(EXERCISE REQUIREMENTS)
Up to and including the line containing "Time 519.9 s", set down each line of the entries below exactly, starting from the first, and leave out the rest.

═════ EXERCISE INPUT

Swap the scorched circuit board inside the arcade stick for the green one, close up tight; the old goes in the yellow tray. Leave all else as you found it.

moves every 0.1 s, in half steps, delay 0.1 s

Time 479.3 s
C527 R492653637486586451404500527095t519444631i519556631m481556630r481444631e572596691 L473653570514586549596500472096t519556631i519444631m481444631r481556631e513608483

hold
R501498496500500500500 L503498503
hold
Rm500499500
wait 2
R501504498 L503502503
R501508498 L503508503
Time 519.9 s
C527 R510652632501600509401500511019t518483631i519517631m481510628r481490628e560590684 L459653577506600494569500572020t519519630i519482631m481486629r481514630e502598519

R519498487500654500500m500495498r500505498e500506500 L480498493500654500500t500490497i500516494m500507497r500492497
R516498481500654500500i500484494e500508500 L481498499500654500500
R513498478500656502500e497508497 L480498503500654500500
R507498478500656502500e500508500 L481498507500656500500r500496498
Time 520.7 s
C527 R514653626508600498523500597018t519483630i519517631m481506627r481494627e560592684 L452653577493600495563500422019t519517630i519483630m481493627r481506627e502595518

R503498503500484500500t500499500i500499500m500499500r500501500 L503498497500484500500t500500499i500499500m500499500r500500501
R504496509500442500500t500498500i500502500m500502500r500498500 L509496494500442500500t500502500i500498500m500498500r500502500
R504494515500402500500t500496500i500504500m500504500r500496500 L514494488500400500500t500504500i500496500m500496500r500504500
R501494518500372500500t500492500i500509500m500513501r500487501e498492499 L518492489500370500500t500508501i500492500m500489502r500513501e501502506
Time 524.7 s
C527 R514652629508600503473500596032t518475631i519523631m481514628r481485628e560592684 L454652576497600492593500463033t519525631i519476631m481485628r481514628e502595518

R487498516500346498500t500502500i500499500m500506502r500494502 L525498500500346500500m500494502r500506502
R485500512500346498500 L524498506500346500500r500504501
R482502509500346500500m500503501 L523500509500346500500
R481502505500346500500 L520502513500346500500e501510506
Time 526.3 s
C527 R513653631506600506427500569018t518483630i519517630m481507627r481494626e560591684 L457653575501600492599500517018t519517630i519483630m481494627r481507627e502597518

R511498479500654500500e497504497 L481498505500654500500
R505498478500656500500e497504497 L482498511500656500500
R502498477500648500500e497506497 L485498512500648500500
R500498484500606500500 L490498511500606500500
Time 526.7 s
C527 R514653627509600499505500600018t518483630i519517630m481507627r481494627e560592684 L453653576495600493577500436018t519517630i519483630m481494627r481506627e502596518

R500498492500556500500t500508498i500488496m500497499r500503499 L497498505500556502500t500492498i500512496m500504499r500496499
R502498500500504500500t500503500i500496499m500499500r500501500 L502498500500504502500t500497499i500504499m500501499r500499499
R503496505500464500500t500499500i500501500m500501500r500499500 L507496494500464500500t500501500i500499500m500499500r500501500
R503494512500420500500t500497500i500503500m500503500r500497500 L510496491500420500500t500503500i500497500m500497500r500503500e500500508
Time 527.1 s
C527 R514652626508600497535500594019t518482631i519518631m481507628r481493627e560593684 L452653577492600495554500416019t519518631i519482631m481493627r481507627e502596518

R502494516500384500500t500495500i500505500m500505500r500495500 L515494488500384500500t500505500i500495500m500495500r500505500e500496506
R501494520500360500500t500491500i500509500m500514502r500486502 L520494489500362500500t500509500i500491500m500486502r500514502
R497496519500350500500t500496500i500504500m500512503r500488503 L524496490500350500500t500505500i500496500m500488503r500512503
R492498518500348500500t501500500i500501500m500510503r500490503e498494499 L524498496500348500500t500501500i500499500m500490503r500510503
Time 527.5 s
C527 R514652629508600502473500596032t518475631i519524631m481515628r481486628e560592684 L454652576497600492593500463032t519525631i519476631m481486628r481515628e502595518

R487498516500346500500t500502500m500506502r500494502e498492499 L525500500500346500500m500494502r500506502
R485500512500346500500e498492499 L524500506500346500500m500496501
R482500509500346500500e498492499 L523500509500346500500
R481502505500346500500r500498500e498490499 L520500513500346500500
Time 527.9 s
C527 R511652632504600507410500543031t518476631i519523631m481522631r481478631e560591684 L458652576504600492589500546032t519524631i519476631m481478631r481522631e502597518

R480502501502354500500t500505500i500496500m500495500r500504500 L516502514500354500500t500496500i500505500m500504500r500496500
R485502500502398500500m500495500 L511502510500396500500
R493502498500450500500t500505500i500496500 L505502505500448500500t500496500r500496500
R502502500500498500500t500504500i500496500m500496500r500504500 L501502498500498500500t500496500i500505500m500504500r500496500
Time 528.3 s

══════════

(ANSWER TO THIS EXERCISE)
Swap the scorched circuit board inside the arcade stick for the green one, close up tight; the old goes in the yellow tray. Leave all else as you found it.

moves every 0.1 s, in half steps, delay 0.1 s

Time 479.3 s
C527 R492653637486586451404500527095t519444631i519556631m481556630r481444631e572596691 L473653570514586549596500472096t519556631i519444631m481444631r481556631e513608483

hold
R501498496500500500500 L503498503
hold
Rm500499500
wait 2
R501504498 L503502503
R501508498 L503508503
Time 519.9 s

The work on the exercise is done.